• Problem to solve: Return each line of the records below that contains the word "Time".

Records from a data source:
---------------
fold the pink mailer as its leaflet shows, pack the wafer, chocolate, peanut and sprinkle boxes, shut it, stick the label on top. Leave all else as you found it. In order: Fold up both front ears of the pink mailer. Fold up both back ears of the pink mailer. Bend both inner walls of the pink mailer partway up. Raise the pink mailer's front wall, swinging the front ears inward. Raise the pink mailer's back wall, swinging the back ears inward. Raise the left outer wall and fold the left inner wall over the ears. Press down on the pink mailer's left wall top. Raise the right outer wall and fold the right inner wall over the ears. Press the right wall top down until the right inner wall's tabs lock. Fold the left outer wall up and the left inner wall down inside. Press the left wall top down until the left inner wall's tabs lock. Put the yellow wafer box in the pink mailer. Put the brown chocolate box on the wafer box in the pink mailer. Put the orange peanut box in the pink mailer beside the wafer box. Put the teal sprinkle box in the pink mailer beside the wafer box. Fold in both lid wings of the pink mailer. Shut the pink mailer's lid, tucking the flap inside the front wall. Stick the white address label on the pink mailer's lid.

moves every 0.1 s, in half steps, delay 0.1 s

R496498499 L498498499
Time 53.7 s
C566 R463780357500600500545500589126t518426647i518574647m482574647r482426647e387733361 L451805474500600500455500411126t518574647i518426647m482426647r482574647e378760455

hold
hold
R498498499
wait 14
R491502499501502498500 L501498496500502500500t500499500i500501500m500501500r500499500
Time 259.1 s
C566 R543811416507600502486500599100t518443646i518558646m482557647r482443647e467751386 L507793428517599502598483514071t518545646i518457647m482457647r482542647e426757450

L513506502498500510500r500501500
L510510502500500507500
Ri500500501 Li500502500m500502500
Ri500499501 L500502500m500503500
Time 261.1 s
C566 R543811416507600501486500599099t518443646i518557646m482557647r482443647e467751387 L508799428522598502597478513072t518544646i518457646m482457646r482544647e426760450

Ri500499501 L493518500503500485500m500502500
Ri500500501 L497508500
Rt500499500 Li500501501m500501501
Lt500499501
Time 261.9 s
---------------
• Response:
Time 53.7 s
Time 259.1 s
Time 261.1 s
Time 261.9 s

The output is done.